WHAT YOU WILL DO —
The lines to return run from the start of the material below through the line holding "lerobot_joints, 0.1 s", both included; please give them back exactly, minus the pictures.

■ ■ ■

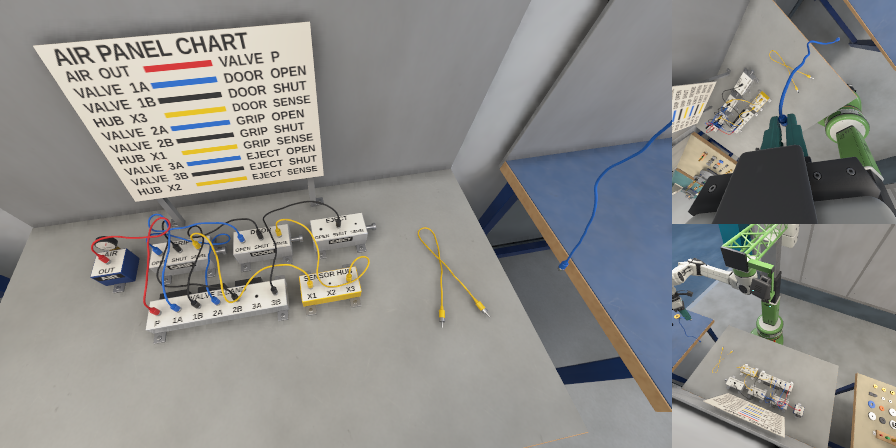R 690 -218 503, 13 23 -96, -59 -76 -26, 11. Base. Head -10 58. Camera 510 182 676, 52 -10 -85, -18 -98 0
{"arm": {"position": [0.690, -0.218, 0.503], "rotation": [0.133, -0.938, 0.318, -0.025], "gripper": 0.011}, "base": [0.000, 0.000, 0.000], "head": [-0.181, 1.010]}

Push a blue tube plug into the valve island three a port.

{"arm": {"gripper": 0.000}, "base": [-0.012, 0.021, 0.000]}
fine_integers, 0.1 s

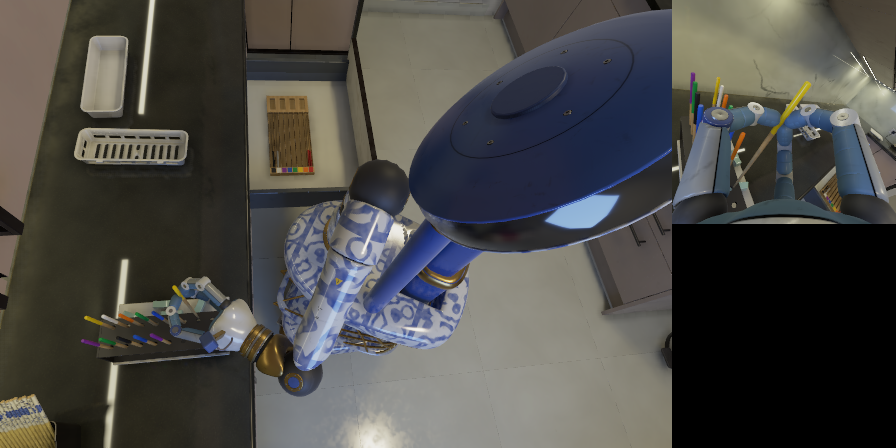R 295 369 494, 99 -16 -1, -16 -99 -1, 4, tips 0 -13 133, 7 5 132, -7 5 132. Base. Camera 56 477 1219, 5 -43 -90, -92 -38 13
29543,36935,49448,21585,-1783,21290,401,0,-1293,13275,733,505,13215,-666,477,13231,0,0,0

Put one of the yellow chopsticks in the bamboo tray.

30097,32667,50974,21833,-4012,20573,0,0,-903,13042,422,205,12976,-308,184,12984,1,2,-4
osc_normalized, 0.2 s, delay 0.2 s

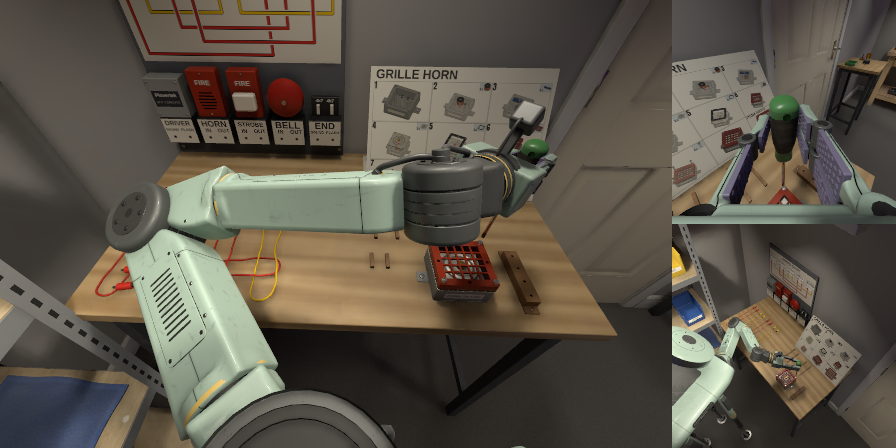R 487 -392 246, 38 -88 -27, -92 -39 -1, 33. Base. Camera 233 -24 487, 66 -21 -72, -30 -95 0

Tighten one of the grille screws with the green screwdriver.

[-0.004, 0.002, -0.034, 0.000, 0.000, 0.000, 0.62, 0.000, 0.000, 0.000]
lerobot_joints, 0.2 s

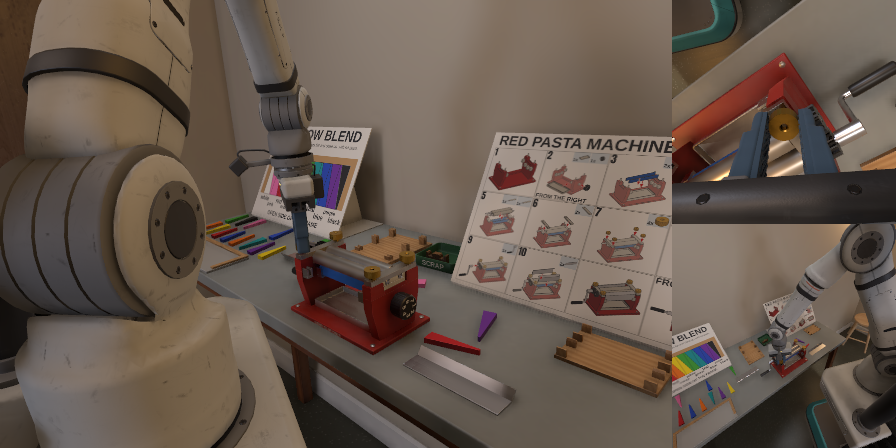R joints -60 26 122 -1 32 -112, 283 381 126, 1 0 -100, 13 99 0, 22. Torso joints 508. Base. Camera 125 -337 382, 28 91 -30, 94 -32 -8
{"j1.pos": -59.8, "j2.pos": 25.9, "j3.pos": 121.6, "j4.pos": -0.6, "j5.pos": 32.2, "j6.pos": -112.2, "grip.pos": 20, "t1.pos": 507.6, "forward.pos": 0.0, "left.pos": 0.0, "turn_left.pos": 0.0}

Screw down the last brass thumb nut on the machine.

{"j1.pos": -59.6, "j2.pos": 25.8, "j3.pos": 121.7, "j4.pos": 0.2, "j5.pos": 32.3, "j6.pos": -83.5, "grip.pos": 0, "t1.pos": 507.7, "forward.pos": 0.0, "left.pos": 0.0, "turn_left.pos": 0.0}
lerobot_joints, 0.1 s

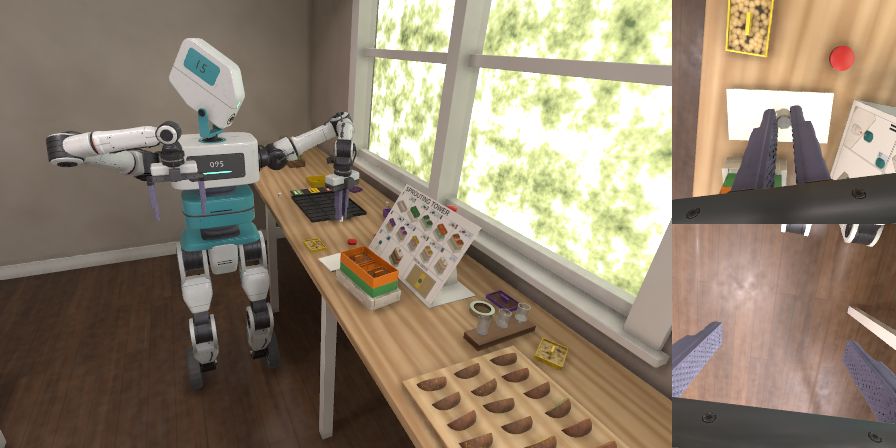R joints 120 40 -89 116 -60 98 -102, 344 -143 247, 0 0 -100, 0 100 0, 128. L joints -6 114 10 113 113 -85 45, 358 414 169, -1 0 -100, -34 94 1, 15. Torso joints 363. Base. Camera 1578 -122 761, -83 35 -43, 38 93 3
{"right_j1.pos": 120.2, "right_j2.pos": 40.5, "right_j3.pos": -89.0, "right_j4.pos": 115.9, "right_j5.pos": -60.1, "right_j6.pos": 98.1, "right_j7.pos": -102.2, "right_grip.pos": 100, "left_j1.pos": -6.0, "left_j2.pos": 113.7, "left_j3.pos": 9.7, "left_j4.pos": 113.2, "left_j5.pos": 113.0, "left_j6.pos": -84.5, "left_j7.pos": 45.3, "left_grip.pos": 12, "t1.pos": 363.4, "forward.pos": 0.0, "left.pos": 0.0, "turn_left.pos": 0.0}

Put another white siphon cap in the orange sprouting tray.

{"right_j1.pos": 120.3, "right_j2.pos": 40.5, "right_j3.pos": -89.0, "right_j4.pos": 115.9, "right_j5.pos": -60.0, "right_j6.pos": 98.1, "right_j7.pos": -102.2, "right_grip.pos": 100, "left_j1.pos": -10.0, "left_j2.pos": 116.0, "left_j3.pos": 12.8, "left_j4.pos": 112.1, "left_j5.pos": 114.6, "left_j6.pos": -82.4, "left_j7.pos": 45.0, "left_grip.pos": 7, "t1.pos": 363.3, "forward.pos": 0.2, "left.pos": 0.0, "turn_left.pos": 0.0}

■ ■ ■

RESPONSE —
R 690 -218 503, 13 23 -96, -59 -76 -26, 11. Base. Head -10 58. Camera 510 182 676, 52 -10 -85, -18 -98 0
{"arm": {"position": [0.690, -0.218, 0.503], "rotation": [0.133, -0.938, 0.318, -0.025], "gripper": 0.011}, "base": [0.000, 0.000, 0.000], "head": [-0.181, 1.010]}

Push a blue tube plug into the valve island three a port.

{"arm": {"gripper": 0.000}, "base": [-0.012, 0.021, 0.000]}
fine_integers, 0.1 s

R 295 369 494, 99 -16 -1, -16 -99 -1, 4, tips 0 -13 133, 7 5 132, -7 5 132. Base. Camera 56 477 1219, 5 -43 -90, -92 -38 13
29543,36935,49448,21585,-1783,21290,401,0,-1293,13275,733,505,13215,-666,477,13231,0,0,0

Put one of the yellow chopsticks in the bamboo tray.

30097,32667,50974,21833,-4012,20573,0,0,-903,13042,422,205,12976,-308,184,12984,1,2,-4
osc_normalized, 0.2 s, delay 0.2 s

R 487 -392 246, 38 -88 -27, -92 -39 -1, 33. Base. Camera 233 -24 487, 66 -21 -72, -30 -95 0

Tighten one of the grille screws with the green screwdriver.

[-0.004, 0.002, -0.034, 0.000, 0.000, 0.000, 0.62, 0.000, 0.000, 0.000]
lerobot_joints, 0.2 s

R joints -60 26 122 -1 32 -112, 283 381 126, 1 0 -100, 13 99 0, 22. Torso joints 508. Base. Camera 125 -337 382, 28 91 -30, 94 -32 -8
{"j1.pos": -59.8, "j2.pos": 25.9, "j3.pos": 121.6, "j4.pos": -0.6, "j5.pos": 32.2, "j6.pos": -112.2, "grip.pos": 20, "t1.pos": 507.6, "forward.pos": 0.0, "left.pos": 0.0, "turn_left.pos": 0.0}

Screw down the last brass thumb nut on the machine.

{"j1.pos": -59.6, "j2.pos": 25.8, "j3.pos": 121.7, "j4.pos": 0.2, "j5.pos": 32.3, "j6.pos": -83.5, "grip.pos": 0, "t1.pos": 507.7, "forward.pos": 0.0, "left.pos": 0.0, "turn_left.pos": 0.0}
lerobot_joints, 0.1 s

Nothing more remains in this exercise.